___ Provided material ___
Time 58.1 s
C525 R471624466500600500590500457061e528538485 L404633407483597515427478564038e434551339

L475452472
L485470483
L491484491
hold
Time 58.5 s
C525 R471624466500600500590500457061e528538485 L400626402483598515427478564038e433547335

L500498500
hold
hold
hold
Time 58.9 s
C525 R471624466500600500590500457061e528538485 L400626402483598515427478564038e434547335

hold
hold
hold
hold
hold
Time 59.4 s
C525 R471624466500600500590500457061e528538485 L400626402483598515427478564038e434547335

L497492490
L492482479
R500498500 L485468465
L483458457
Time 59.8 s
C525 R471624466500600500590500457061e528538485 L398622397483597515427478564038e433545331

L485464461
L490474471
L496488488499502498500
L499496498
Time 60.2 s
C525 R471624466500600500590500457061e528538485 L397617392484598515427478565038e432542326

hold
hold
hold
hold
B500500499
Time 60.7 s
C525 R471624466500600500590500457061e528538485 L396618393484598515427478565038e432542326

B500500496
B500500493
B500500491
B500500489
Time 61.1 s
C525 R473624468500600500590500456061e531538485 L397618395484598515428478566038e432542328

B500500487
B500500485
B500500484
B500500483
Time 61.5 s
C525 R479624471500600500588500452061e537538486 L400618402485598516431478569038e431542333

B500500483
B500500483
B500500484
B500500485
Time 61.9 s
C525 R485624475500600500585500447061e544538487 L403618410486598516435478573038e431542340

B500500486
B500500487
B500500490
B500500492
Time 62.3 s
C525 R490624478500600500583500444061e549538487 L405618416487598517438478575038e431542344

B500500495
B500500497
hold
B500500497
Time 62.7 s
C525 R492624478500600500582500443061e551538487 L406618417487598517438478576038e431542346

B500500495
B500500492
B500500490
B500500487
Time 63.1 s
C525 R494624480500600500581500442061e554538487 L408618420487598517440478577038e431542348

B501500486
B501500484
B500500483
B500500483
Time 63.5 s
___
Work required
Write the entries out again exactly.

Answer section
Time 58.1 s
C525 R471624466500600500590500457061e528538485 L404633407483597515427478564038e434551339

L475452472
L485470483
L491484491
hold
Time 58.5 s
C525 R471624466500600500590500457061e528538485 L400626402483598515427478564038e433547335

L500498500
hold
hold
hold
Time 58.9 s
C525 R471624466500600500590500457061e528538485 L400626402483598515427478564038e434547335

hold
hold
hold
hold
hold
Time 59.4 s
C525 R471624466500600500590500457061e528538485 L400626402483598515427478564038e434547335

L497492490
L492482479
R500498500 L485468465
L483458457
Time 59.8 s
C525 R471624466500600500590500457061e528538485 L398622397483597515427478564038e433545331

L485464461
L490474471
L496488488499502498500
L499496498
Time 60.2 s
C525 R471624466500600500590500457061e528538485 L397617392484598515427478565038e432542326

hold
hold
hold
hold
B500500499
Time 60.7 s
C525 R471624466500600500590500457061e528538485 L396618393484598515427478565038e432542326

B500500496
B500500493
B500500491
B500500489
Time 61.1 s
C525 R473624468500600500590500456061e531538485 L397618395484598515428478566038e432542328

B500500487
B500500485
B500500484
B500500483
Time 61.5 s
C525 R479624471500600500588500452061e537538486 L400618402485598516431478569038e431542333

B500500483
B500500483
B500500484
B500500485
Time 61.9 s
C525 R485624475500600500585500447061e544538487 L403618410486598516435478573038e431542340

B500500486
B500500487
B500500490
B500500492
Time 62.3 s
C525 R490624478500600500583500444061e549538487 L405618416487598517438478575038e431542344

B500500495
B500500497
hold
B500500497
Time 62.7 s
C525 R492624478500600500582500443061e551538487 L406618417487598517438478576038e431542346

B500500495
B500500492
B500500490
B500500487
Time 63.1 s
C525 R494624480500600500581500442061e554538487 L408618420487598517440478577038e431542348

B501500486
B501500484
B500500483
B500500483
Time 63.5 s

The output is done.